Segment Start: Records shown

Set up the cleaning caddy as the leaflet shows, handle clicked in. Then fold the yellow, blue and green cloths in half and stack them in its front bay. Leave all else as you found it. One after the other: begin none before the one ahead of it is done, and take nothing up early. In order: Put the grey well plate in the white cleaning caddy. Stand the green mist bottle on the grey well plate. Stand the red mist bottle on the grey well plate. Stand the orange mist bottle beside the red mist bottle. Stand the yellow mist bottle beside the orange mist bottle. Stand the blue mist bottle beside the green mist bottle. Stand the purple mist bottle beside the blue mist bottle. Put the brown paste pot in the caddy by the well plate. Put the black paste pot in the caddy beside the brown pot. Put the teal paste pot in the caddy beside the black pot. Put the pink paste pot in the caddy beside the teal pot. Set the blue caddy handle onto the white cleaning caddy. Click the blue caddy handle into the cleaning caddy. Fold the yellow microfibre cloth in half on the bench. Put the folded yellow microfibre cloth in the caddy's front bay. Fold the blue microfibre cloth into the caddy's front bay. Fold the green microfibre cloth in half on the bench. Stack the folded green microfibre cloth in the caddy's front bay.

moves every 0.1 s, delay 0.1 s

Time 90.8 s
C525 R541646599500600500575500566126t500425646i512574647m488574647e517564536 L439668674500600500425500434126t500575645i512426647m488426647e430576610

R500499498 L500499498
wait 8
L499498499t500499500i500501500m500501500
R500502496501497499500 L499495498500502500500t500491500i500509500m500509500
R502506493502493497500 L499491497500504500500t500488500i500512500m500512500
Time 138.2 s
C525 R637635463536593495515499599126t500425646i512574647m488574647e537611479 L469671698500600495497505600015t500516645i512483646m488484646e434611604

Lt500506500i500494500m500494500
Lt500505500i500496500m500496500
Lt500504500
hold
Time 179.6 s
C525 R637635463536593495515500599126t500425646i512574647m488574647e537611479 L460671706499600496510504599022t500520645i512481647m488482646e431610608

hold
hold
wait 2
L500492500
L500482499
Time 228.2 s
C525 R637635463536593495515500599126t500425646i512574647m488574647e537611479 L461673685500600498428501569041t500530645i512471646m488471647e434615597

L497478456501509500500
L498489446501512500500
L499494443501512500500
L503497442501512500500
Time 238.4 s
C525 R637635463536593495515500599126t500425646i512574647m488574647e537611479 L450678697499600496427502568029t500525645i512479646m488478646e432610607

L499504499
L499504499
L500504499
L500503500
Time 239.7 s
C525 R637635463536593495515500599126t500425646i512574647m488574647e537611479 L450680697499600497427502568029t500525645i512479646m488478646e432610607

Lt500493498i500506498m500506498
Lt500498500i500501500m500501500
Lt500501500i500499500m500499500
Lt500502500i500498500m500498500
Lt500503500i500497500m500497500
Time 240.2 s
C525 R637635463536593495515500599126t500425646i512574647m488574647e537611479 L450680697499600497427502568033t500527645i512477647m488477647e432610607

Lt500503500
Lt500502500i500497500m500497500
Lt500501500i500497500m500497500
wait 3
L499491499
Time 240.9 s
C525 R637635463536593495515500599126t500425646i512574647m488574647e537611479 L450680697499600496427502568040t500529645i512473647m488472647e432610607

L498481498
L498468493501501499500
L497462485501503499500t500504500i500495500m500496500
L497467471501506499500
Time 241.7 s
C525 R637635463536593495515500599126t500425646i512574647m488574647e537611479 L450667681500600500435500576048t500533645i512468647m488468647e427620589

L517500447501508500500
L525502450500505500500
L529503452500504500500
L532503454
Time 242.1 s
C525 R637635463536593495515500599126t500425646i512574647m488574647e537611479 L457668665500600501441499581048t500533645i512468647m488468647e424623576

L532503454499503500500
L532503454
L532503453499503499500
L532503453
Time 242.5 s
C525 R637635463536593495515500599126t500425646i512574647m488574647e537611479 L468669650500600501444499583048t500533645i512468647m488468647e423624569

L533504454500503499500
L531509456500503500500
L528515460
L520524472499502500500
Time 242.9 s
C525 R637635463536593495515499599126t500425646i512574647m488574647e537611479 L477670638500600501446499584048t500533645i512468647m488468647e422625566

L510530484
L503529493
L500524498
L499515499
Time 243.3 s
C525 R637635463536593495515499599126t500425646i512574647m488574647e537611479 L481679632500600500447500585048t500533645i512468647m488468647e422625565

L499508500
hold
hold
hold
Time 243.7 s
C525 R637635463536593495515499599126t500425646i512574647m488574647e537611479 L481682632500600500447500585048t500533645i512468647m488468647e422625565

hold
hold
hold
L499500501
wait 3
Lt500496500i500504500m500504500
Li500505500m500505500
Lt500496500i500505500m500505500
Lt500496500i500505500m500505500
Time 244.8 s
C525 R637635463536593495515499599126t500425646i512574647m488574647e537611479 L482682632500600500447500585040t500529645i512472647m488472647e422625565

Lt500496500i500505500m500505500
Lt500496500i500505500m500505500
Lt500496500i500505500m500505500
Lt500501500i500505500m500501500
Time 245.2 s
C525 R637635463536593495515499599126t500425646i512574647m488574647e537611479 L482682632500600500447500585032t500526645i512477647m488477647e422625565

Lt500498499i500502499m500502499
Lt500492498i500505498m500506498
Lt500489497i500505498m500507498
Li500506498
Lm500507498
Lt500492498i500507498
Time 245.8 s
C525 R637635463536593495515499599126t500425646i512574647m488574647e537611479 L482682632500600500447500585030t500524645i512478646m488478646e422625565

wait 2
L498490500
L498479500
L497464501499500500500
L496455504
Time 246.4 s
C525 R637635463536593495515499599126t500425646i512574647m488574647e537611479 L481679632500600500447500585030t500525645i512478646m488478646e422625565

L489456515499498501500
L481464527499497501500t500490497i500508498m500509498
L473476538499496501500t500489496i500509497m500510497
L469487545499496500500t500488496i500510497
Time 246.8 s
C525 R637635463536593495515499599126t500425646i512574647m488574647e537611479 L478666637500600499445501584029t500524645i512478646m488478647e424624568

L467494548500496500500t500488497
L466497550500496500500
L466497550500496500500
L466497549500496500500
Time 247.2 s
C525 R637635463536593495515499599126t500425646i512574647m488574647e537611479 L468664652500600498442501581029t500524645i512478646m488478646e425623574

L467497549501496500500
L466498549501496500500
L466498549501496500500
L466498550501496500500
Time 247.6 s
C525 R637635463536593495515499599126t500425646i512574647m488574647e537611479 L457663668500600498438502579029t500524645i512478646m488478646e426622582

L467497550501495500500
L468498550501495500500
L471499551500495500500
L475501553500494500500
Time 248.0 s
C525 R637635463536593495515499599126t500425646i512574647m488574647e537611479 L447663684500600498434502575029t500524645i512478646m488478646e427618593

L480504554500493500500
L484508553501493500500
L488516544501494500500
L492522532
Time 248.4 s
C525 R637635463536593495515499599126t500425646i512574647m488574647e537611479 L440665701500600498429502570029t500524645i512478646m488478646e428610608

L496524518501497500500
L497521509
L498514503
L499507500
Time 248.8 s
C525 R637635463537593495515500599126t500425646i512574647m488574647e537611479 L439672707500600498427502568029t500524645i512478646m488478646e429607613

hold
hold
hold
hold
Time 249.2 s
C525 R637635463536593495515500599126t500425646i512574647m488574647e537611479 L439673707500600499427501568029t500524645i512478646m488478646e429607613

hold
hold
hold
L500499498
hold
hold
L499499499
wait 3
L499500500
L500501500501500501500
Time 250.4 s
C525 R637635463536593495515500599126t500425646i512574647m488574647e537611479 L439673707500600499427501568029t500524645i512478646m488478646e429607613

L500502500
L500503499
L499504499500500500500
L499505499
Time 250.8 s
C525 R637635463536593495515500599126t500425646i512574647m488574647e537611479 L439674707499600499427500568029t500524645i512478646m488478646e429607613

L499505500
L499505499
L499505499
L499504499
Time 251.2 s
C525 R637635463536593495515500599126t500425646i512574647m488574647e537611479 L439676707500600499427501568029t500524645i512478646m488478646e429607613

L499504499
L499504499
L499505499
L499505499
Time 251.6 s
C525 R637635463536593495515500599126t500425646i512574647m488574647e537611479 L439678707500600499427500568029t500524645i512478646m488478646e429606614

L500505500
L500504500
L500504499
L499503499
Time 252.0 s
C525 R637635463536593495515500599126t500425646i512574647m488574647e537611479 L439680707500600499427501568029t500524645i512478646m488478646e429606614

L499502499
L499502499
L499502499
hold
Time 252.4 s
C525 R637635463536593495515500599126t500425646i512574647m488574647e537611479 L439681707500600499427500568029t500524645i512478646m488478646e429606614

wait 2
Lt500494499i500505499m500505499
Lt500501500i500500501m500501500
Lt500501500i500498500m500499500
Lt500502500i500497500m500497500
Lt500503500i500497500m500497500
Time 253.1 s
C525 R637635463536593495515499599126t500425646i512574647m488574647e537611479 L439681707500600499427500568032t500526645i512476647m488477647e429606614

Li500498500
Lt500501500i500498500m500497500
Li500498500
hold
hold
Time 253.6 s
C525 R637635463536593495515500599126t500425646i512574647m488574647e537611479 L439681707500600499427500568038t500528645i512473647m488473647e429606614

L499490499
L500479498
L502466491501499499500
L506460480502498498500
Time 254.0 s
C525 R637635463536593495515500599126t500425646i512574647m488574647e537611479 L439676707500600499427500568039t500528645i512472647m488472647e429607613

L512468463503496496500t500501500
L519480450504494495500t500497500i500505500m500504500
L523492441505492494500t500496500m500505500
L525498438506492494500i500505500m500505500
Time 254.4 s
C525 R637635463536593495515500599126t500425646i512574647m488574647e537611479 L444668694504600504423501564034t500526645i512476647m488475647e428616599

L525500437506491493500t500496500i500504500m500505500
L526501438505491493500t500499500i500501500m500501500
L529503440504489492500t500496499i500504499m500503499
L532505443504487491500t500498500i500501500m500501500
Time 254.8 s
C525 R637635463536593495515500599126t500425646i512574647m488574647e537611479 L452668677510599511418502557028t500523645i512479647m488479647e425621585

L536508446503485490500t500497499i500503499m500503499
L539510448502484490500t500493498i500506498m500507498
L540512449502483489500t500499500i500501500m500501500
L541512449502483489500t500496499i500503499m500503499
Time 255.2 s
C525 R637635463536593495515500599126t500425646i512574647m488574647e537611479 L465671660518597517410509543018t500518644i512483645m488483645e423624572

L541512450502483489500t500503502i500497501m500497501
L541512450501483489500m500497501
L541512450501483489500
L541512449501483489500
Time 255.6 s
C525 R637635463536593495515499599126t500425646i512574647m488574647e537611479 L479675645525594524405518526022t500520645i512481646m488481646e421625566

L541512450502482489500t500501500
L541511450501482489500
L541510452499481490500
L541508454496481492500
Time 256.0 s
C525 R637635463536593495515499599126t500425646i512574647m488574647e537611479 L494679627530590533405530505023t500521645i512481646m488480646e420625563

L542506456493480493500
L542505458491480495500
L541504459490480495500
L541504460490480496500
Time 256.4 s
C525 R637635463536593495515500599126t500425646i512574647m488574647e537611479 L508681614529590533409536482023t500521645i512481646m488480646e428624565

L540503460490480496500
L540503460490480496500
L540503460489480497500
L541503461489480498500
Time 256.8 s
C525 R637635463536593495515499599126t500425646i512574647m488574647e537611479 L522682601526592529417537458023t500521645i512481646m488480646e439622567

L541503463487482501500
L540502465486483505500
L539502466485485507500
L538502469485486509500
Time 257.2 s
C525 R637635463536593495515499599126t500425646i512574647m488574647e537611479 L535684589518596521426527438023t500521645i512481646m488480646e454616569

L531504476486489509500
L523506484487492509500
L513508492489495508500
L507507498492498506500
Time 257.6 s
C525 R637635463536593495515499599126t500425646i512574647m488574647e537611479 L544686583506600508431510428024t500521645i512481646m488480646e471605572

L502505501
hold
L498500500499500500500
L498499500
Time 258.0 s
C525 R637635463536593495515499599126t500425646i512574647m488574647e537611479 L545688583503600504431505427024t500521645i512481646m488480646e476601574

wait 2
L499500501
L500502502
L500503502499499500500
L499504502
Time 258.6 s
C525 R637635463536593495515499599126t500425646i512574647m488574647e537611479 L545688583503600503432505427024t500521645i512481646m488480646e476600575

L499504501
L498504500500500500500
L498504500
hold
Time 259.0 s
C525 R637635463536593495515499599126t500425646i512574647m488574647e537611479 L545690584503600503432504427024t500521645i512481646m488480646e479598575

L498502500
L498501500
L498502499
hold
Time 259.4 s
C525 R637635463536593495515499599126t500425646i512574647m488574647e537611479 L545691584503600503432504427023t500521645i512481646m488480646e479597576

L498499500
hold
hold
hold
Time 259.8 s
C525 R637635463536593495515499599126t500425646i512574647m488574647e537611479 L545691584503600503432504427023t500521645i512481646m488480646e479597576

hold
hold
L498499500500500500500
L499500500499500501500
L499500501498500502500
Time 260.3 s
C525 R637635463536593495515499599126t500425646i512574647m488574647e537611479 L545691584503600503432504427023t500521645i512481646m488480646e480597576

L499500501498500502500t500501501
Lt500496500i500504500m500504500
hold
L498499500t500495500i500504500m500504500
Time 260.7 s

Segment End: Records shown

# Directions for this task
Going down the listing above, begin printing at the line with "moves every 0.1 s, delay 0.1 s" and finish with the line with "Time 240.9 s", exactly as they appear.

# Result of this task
moves every 0.1 s, delay 0.1 s

Time 90.8 s
C525 R541646599500600500575500566126t500425646i512574647m488574647e517564536 L439668674500600500425500434126t500575645i512426647m488426647e430576610

R500499498 L500499498
wait 8
L499498499t500499500i500501500m500501500
R500502496501497499500 L499495498500502500500t500491500i500509500m500509500
R502506493502493497500 L499491497500504500500t500488500i500512500m500512500
Time 138.2 s
C525 R637635463536593495515499599126t500425646i512574647m488574647e537611479 L469671698500600495497505600015t500516645i512483646m488484646e434611604

Lt500506500i500494500m500494500
Lt500505500i500496500m500496500
Lt500504500
hold
Time 179.6 s
C525 R637635463536593495515500599126t500425646i512574647m488574647e537611479 L460671706499600496510504599022t500520645i512481647m488482646e431610608

hold
hold
wait 2
L500492500
L500482499
Time 228.2 s
C525 R637635463536593495515500599126t500425646i512574647m488574647e537611479 L461673685500600498428501569041t500530645i512471646m488471647e434615597

L497478456501509500500
L498489446501512500500
L499494443501512500500
L503497442501512500500
Time 238.4 s
C525 R637635463536593495515500599126t500425646i512574647m488574647e537611479 L450678697499600496427502568029t500525645i512479646m488478646e432610607

L499504499
L499504499
L500504499
L500503500
Time 239.7 s
C525 R637635463536593495515500599126t500425646i512574647m488574647e537611479 L450680697499600497427502568029t500525645i512479646m488478646e432610607

Lt500493498i500506498m500506498
Lt500498500i500501500m500501500
Lt500501500i500499500m500499500
Lt500502500i500498500m500498500
Lt500503500i500497500m500497500
Time 240.2 s
C525 R637635463536593495515500599126t500425646i512574647m488574647e537611479 L450680697499600497427502568033t500527645i512477647m488477647e432610607

Lt500503500
Lt500502500i500497500m500497500
Lt500501500i500497500m500497500
wait 3
L499491499
Time 240.9 s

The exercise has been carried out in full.